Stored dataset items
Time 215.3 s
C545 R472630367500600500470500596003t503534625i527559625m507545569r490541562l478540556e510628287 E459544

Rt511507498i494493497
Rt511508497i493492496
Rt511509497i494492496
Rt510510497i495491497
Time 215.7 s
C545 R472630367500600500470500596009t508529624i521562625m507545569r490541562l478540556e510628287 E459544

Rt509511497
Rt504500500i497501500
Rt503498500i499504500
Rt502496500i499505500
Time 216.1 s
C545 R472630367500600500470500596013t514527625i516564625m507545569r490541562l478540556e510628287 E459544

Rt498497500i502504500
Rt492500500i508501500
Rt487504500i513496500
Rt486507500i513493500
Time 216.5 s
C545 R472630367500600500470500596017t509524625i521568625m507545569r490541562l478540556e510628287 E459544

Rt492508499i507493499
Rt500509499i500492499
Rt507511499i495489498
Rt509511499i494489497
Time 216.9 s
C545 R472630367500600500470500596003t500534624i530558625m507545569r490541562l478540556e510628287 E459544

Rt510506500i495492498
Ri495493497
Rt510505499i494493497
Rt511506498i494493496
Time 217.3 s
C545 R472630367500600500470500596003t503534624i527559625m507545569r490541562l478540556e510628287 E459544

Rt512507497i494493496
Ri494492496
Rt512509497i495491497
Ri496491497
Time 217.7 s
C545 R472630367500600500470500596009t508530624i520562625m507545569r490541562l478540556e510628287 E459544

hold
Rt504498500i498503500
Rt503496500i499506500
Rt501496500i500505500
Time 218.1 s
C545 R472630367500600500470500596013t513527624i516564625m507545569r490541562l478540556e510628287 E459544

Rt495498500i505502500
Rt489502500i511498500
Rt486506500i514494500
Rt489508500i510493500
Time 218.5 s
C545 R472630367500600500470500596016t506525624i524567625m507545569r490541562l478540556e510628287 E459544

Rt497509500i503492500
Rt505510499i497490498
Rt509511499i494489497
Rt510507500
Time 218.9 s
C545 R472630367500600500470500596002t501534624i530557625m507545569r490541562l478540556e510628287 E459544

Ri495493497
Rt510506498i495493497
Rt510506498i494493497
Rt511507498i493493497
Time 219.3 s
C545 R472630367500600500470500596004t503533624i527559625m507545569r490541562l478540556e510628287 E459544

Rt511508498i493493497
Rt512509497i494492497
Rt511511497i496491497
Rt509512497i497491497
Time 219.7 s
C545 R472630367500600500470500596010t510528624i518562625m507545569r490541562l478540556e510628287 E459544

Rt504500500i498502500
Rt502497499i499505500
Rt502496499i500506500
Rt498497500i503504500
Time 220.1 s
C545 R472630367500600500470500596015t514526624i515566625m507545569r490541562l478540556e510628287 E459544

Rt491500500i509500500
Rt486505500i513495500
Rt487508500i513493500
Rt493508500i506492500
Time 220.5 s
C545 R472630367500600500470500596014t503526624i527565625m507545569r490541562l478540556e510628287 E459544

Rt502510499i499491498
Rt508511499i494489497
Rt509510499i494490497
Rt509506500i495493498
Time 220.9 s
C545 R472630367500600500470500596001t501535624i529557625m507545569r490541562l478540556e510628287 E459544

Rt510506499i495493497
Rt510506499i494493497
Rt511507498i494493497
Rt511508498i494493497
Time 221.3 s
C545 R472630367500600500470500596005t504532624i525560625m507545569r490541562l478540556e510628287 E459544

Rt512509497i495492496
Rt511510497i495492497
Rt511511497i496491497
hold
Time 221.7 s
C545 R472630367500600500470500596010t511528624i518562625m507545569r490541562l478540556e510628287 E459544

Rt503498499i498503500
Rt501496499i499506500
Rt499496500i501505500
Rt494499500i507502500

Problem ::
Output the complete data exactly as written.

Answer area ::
Time 215.3 s
C545 R472630367500600500470500596003t503534625i527559625m507545569r490541562l478540556e510628287 E459544

Rt511507498i494493497
Rt511508497i493492496
Rt511509497i494492496
Rt510510497i495491497
Time 215.7 s
C545 R472630367500600500470500596009t508529624i521562625m507545569r490541562l478540556e510628287 E459544

Rt509511497
Rt504500500i497501500
Rt503498500i499504500
Rt502496500i499505500
Time 216.1 s
C545 R472630367500600500470500596013t514527625i516564625m507545569r490541562l478540556e510628287 E459544

Rt498497500i502504500
Rt492500500i508501500
Rt487504500i513496500
Rt486507500i513493500
Time 216.5 s
C545 R472630367500600500470500596017t509524625i521568625m507545569r490541562l478540556e510628287 E459544

Rt492508499i507493499
Rt500509499i500492499
Rt507511499i495489498
Rt509511499i494489497
Time 216.9 s
C545 R472630367500600500470500596003t500534624i530558625m507545569r490541562l478540556e510628287 E459544

Rt510506500i495492498
Ri495493497
Rt510505499i494493497
Rt511506498i494493496
Time 217.3 s
C545 R472630367500600500470500596003t503534624i527559625m507545569r490541562l478540556e510628287 E459544

Rt512507497i494493496
Ri494492496
Rt512509497i495491497
Ri496491497
Time 217.7 s
C545 R472630367500600500470500596009t508530624i520562625m507545569r490541562l478540556e510628287 E459544

hold
Rt504498500i498503500
Rt503496500i499506500
Rt501496500i500505500
Time 218.1 s
C545 R472630367500600500470500596013t513527624i516564625m507545569r490541562l478540556e510628287 E459544

Rt495498500i505502500
Rt489502500i511498500
Rt486506500i514494500
Rt489508500i510493500
Time 218.5 s
C545 R472630367500600500470500596016t506525624i524567625m507545569r490541562l478540556e510628287 E459544

Rt497509500i503492500
Rt505510499i497490498
Rt509511499i494489497
Rt510507500
Time 218.9 s
C545 R472630367500600500470500596002t501534624i530557625m507545569r490541562l478540556e510628287 E459544

Ri495493497
Rt510506498i495493497
Rt510506498i494493497
Rt511507498i493493497
Time 219.3 s
C545 R472630367500600500470500596004t503533624i527559625m507545569r490541562l478540556e510628287 E459544

Rt511508498i493493497
Rt512509497i494492497
Rt511511497i496491497
Rt509512497i497491497
Time 219.7 s
C545 R472630367500600500470500596010t510528624i518562625m507545569r490541562l478540556e510628287 E459544

Rt504500500i498502500
Rt502497499i499505500
Rt502496499i500506500
Rt498497500i503504500
Time 220.1 s
C545 R472630367500600500470500596015t514526624i515566625m507545569r490541562l478540556e510628287 E459544

Rt491500500i509500500
Rt486505500i513495500
Rt487508500i513493500
Rt493508500i506492500
Time 220.5 s
C545 R472630367500600500470500596014t503526624i527565625m507545569r490541562l478540556e510628287 E459544

Rt502510499i499491498
Rt508511499i494489497
Rt509510499i494490497
Rt509506500i495493498
Time 220.9 s
C545 R472630367500600500470500596001t501535624i529557625m507545569r490541562l478540556e510628287 E459544

Rt510506499i495493497
Rt510506499i494493497
Rt511507498i494493497
Rt511508498i494493497
Time 221.3 s
C545 R472630367500600500470500596005t504532624i525560625m507545569r490541562l478540556e510628287 E459544

Rt512509497i495492496
Rt511510497i495492497
Rt511511497i496491497
hold
Time 221.7 s
C545 R472630367500600500470500596010t511528624i518562625m507545569r490541562l478540556e510628287 E459544

Rt503498499i498503500
Rt501496499i499506500
Rt499496500i501505500
Rt494499500i507502500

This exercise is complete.